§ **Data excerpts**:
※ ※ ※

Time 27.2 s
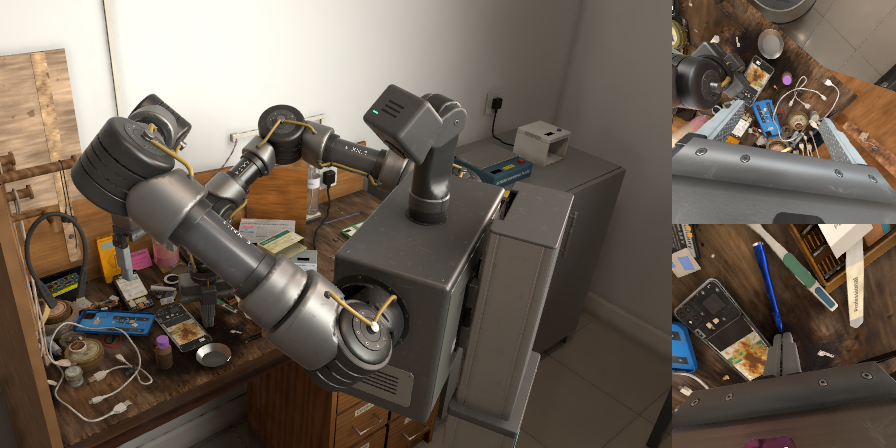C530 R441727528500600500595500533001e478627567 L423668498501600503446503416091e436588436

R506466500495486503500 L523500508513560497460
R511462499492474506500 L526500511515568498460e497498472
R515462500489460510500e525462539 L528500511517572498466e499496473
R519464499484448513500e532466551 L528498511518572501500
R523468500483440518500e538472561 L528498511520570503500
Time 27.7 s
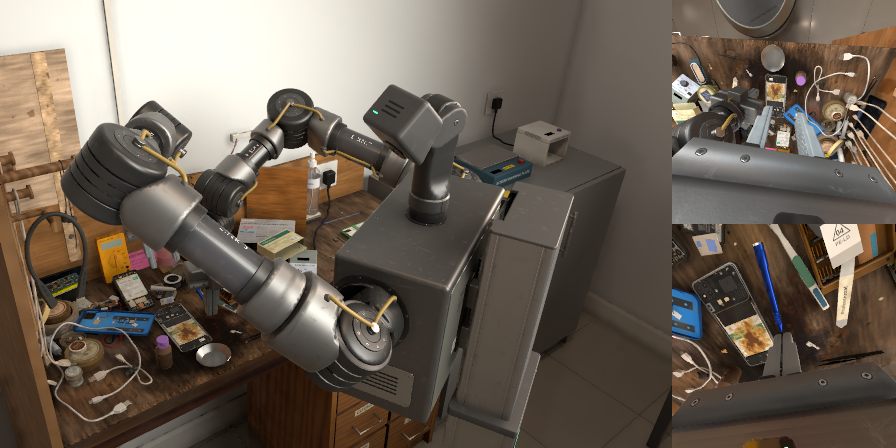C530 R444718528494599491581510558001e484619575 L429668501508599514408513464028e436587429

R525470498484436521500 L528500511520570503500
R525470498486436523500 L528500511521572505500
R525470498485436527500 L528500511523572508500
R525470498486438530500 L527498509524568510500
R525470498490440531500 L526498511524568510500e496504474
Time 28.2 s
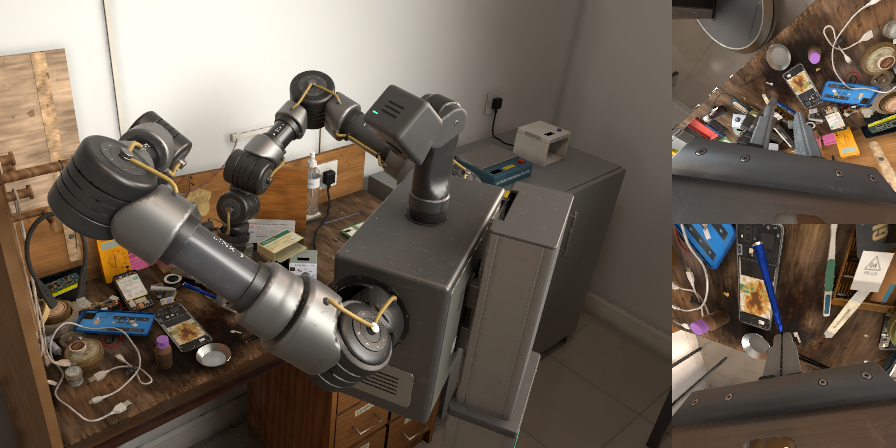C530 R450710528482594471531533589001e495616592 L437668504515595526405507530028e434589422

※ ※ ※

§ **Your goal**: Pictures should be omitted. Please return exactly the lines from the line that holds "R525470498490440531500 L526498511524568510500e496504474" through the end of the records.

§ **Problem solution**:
R525470498490440531500 L526498511524568510500e496504474
Time 28.2 s
C530 R450710528482594471531533589001e495616592 L437668504515595526405507530028e434589422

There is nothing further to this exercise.